Fast parallel code generation for data analytics frameworks.

WeldNumpy is a Weld-enabled library that provides a subclass of NumPy’s ndarray module, called weldarray, which supports automatic parallelization, lazy evaluation, and various other optimizations for data science workloads. This is achieved by implementing various NumPy operators in Weld’s IR. Thus, as you operate on a weldarray, it will internally build a graph of the operations, and pass them to weld’s runtime system to optimize and execute in parallel whenever required.

In examples, you can see improvements of upto 5x on a single thread on some NumPy workloads, essentially without changing any code from the original NumPy implementations. Naturally, much bigger performance gains can be got by using the parallelism provided by Weld.
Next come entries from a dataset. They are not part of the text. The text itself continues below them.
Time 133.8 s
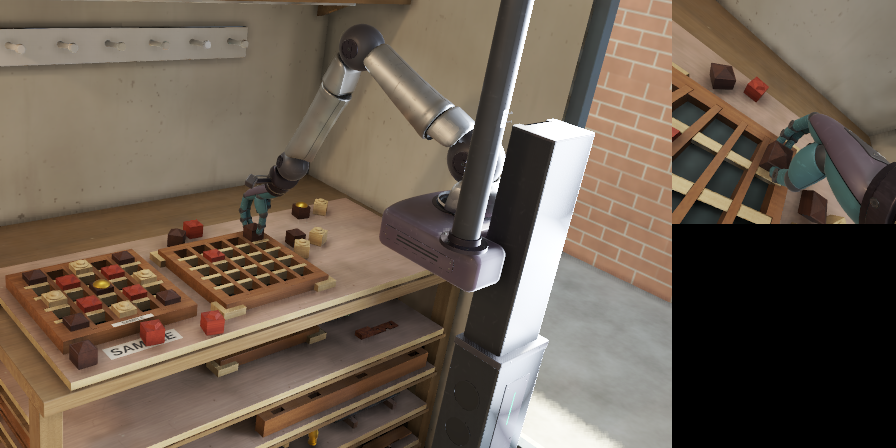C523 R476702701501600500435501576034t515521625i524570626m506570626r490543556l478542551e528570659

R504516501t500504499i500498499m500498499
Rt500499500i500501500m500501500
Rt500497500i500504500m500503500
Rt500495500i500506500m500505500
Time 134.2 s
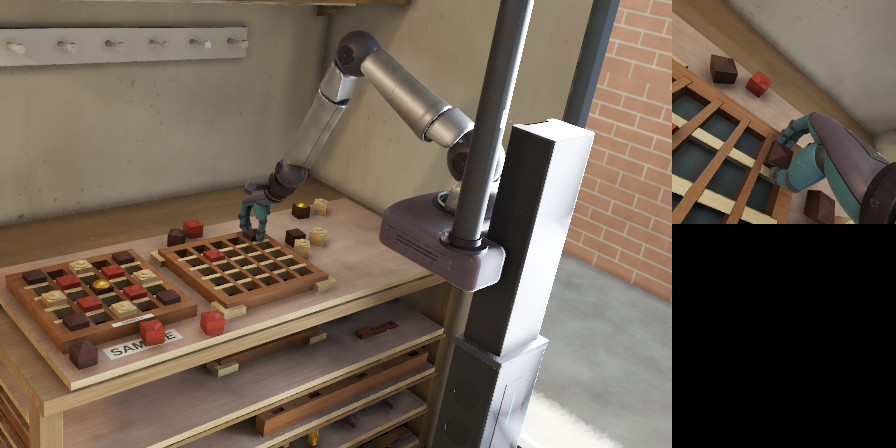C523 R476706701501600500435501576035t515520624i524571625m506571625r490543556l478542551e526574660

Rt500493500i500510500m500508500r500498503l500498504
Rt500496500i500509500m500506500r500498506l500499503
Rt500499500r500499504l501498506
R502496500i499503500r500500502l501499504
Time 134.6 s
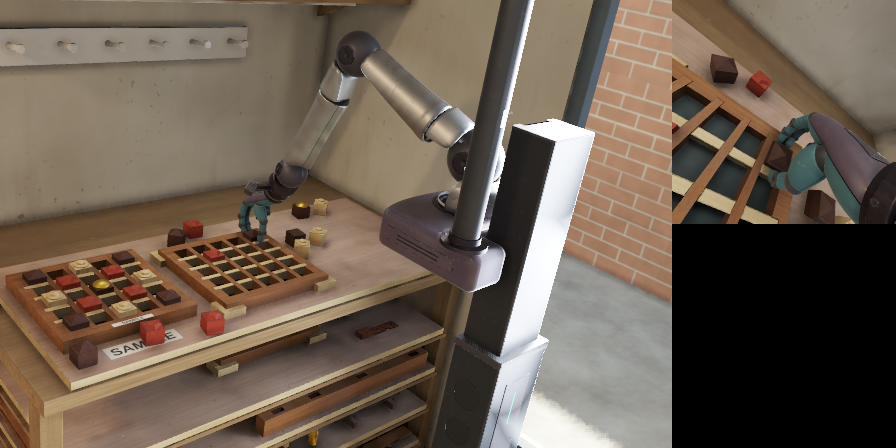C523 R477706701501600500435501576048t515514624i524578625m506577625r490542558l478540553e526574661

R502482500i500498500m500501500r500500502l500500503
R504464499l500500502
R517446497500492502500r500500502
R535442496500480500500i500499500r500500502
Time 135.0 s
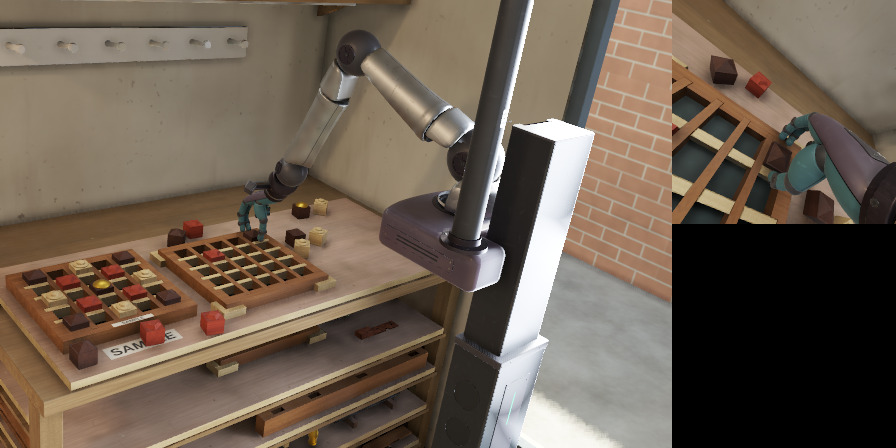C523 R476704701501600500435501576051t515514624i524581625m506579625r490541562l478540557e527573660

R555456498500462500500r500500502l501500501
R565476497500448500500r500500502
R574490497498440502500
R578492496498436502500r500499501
In general, Weld works well with programs that operate on large NumPy arrays with compute operations that are supported by Weld.

NumPy features that WeldNumpy currently supports are:

- Supported operations include:
- Unary Operations: np.exp, np.log, np.sqrt, np.sin, np.cos, np.tan, np.arccos, np.arcsin, np.arctan, np.sinh, np.cosh, np.tanh, scipy.special.erf
- Binary Operations: np.add, np.subtract, np.multiply, np.divide

- Supported types are: np.float64, np.float32, np.int64, np.int32
- In general, the operations work over multi-dimensional arrays, including non-contiguous arrays. But for inplace updates, there are more subtleties involved, as described later.
- Supports reductions over 1d arrays
- Supports broadcasting
- All unsupported operations/methods on the weldarray are offloaded to NumPy - so NumPy programs should still function correctly. After the NumPy methods are executed, a weldarray is returned.

One of the goals of this library is to require minimal changes to your original NumPy source code in order to harness the optimizations provided by Weld. Thus, you can write NumPy programs in the same style, and WeldNumpy will only evaluate those when neccessary.

In general, it may be more flexible to not always utilize weldarray - for instance with relatively small sized NumPy arrays, the overhead of compiling the Weld programs will be more expensive than the total NumPy execution times.

The biggest speed benefit from using WeldNumPy v/s NumPy is just that the Weld code can be automatically parallelized. But even with single threaded code, there are various tricks that Weld uses in order to get the most out of the performance. Let us now look at a few basic usage examples that also highlight some of these benefits provided by WeldNumpy.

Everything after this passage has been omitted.